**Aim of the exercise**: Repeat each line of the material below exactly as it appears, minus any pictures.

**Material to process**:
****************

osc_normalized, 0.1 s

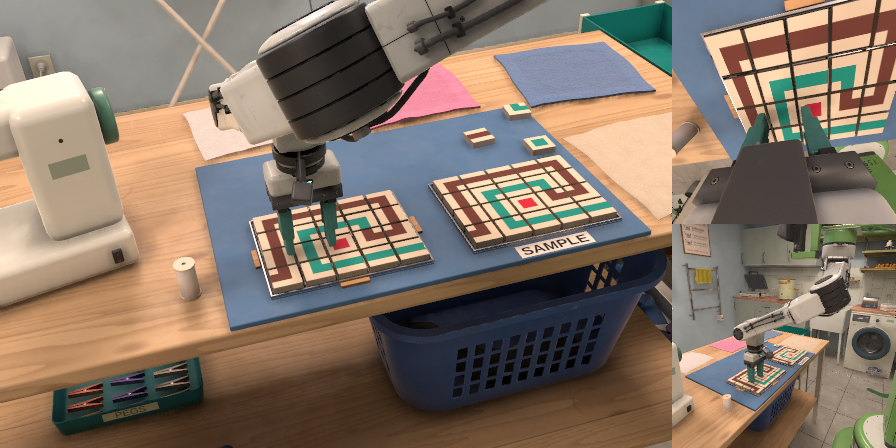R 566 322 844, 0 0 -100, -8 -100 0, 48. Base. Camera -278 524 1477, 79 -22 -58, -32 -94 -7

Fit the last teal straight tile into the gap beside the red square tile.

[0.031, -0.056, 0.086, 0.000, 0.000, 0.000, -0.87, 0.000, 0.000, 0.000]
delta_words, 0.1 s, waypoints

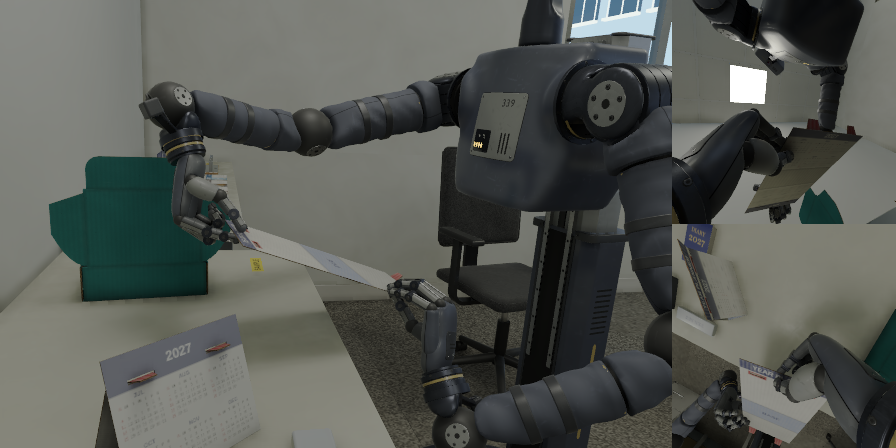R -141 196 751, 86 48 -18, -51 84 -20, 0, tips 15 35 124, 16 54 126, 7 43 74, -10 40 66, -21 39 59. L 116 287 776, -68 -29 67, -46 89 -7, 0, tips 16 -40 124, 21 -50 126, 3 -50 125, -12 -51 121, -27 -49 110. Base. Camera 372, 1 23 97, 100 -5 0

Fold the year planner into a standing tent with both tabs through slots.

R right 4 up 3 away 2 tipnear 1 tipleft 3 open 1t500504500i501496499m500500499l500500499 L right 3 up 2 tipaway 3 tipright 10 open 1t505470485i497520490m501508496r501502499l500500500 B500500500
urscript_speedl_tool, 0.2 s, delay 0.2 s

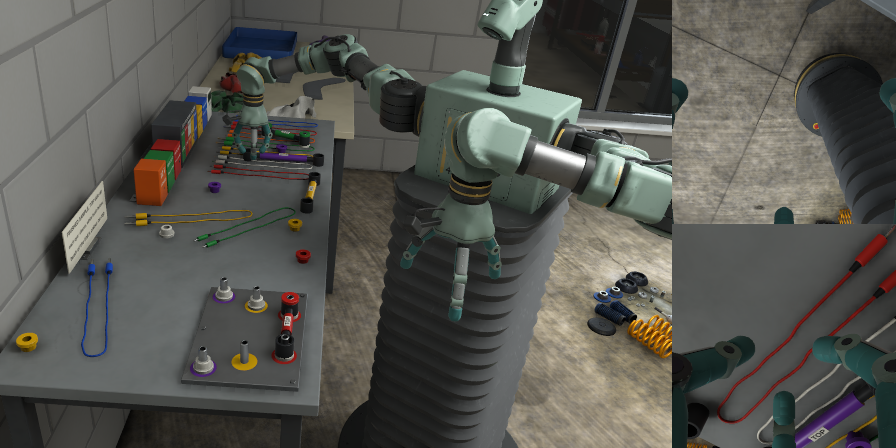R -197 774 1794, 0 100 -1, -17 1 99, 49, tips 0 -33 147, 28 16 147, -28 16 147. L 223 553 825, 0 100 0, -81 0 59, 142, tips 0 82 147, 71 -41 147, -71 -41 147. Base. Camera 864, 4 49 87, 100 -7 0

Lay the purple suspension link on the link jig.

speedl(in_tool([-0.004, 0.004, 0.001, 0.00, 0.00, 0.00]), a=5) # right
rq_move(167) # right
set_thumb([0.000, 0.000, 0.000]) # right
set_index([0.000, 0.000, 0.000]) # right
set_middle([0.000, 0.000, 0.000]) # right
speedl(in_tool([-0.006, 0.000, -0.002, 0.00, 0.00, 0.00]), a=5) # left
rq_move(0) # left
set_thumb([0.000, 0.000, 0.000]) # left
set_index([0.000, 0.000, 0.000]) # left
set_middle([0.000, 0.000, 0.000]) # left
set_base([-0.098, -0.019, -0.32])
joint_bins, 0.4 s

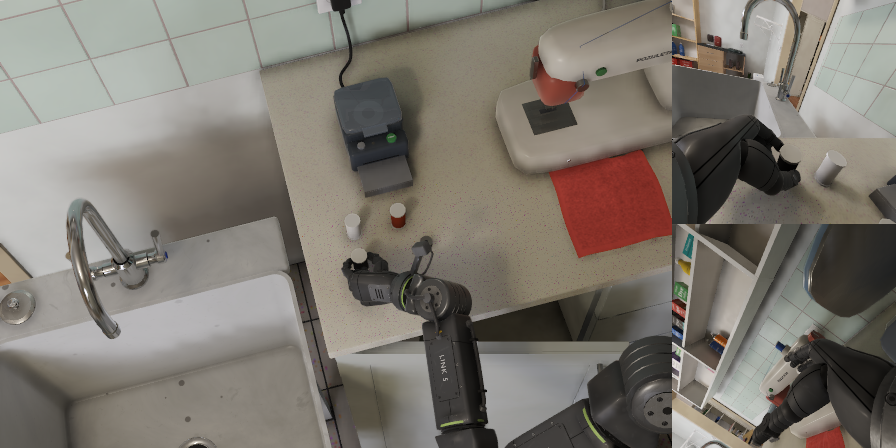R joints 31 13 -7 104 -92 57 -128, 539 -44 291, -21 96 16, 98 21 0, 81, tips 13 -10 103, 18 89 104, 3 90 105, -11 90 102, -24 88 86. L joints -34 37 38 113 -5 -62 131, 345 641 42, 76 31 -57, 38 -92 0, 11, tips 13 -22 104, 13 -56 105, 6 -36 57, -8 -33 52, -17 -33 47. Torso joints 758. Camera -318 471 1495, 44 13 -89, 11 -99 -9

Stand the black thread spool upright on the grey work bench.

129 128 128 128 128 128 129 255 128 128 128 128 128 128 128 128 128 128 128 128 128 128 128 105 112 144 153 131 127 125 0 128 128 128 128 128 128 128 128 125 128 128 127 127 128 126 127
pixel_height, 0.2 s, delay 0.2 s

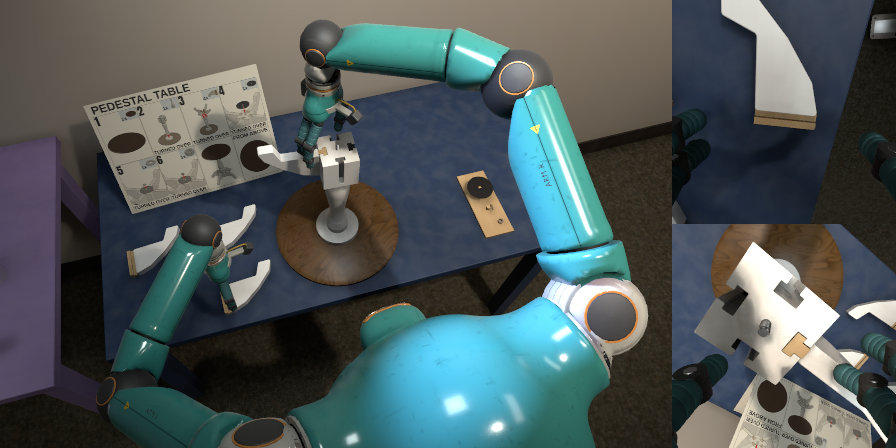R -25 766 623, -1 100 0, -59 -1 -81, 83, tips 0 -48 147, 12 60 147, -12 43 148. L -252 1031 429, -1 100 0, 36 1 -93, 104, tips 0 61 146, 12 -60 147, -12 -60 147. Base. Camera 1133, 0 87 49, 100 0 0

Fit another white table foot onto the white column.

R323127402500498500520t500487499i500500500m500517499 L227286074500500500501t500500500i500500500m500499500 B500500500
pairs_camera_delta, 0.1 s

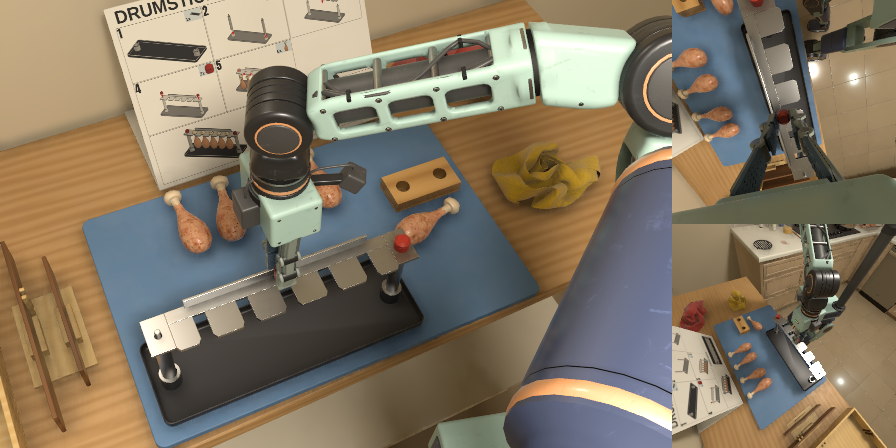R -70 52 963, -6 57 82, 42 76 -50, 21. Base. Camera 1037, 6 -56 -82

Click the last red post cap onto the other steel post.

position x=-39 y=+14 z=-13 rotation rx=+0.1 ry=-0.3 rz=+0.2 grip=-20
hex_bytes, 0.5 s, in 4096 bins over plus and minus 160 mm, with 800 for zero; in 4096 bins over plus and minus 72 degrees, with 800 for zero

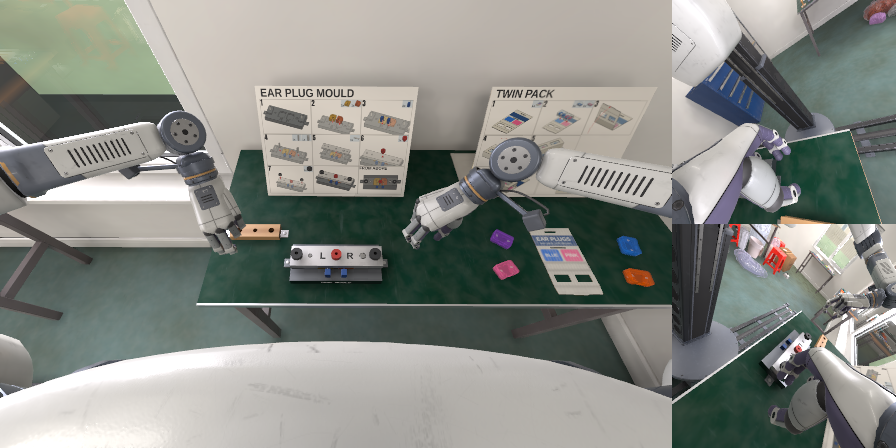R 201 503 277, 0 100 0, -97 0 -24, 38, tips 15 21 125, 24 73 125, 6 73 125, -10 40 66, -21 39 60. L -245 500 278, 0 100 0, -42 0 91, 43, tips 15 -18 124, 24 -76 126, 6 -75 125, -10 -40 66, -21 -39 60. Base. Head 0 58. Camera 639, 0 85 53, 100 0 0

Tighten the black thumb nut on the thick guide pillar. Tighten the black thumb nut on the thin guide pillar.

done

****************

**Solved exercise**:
osc_normalized, 0.1 s

R 566 322 844, 0 0 -100, -8 -100 0, 48. Base. Camera -278 524 1477, 79 -22 -58, -32 -94 -7

Fit the last teal straight tile into the gap beside the red square tile.

[0.031, -0.056, 0.086, 0.000, 0.000, 0.000, -0.87, 0.000, 0.000, 0.000]
delta_words, 0.1 s, waypoints

R -141 196 751, 86 48 -18, -51 84 -20, 0, tips 15 35 124, 16 54 126, 7 43 74, -10 40 66, -21 39 59. L 116 287 776, -68 -29 67, -46 89 -7, 0, tips 16 -40 124, 21 -50 126, 3 -50 125, -12 -51 121, -27 -49 110. Base. Camera 372, 1 23 97, 100 -5 0

Fold the year planner into a standing tent with both tabs through slots.

R right 4 up 3 away 2 tipnear 1 tipleft 3 open 1t500504500i501496499m500500499l500500499 L right 3 up 2 tipaway 3 tipright 10 open 1t505470485i497520490m501508496r501502499l500500500 B500500500
urscript_speedl_tool, 0.2 s, delay 0.2 s

R -197 774 1794, 0 100 -1, -17 1 99, 49, tips 0 -33 147, 28 16 147, -28 16 147. L 223 553 825, 0 100 0, -81 0 59, 142, tips 0 82 147, 71 -41 147, -71 -41 147. Base. Camera 864, 4 49 87, 100 -7 0

Lay the purple suspension link on the link jig.

speedl(in_tool([-0.004, 0.004, 0.001, 0.00, 0.00, 0.00]), a=5) # right
rq_move(167) # right
set_thumb([0.000, 0.000, 0.000]) # right
set_index([0.000, 0.000, 0.000]) # right
set_middle([0.000, 0.000, 0.000]) # right
speedl(in_tool([-0.006, 0.000, -0.002, 0.00, 0.00, 0.00]), a=5) # left
rq_move(0) # left
set_thumb([0.000, 0.000, 0.000]) # left
set_index([0.000, 0.000, 0.000]) # left
set_middle([0.000, 0.000, 0.000]) # left
set_base([-0.098, -0.019, -0.32])
joint_bins, 0.4 s

R joints 31 13 -7 104 -92 57 -128, 539 -44 291, -21 96 16, 98 21 0, 81, tips 13 -10 103, 18 89 104, 3 90 105, -11 90 102, -24 88 86. L joints -34 37 38 113 -5 -62 131, 345 641 42, 76 31 -57, 38 -92 0, 11, tips 13 -22 104, 13 -56 105, 6 -36 57, -8 -33 52, -17 -33 47. Torso joints 758. Camera -318 471 1495, 44 13 -89, 11 -99 -9

Stand the black thread spool upright on the grey work bench.

129 128 128 128 128 128 129 255 128 128 128 128 128 128 128 128 128 128 128 128 128 128 128 105 112 144 153 131 127 125 0 128 128 128 128 128 128 128 128 125 128 128 127 127 128 126 127
pixel_height, 0.2 s, delay 0.2 s

R -25 766 623, -1 100 0, -59 -1 -81, 83, tips 0 -48 147, 12 60 147, -12 43 148. L -252 1031 429, -1 100 0, 36 1 -93, 104, tips 0 61 146, 12 -60 147, -12 -60 147. Base. Camera 1133, 0 87 49, 100 0 0

Fit another white table foot onto the white column.

R323127402500498500520t500487499i500500500m500517499 L227286074500500500501t500500500i500500500m500499500 B500500500
pairs_camera_delta, 0.1 s

R -70 52 963, -6 57 82, 42 76 -50, 21. Base. Camera 1037, 6 -56 -82

Click the last red post cap onto the other steel post.

position x=-39 y=+14 z=-13 rotation rx=+0.1 ry=-0.3 rz=+0.2 grip=-20
hex_bytes, 0.5 s, in 4096 bins over plus and minus 160 mm, with 800 for zero; in 4096 bins over plus and minus 72 degrees, with 800 for zero

R 201 503 277, 0 100 0, -97 0 -24, 38, tips 15 21 125, 24 73 125, 6 73 125, -10 40 66, -21 39 60. L -245 500 278, 0 100 0, -42 0 91, 43, tips 15 -18 124, 24 -76 126, 6 -75 125, -10 -40 66, -21 -39 60. Base. Head 0 58. Camera 639, 0 85 53, 100 0 0

Tighten the black thumb nut on the thick guide pillar. Tighten the black thumb nut on the thin guide pillar.

done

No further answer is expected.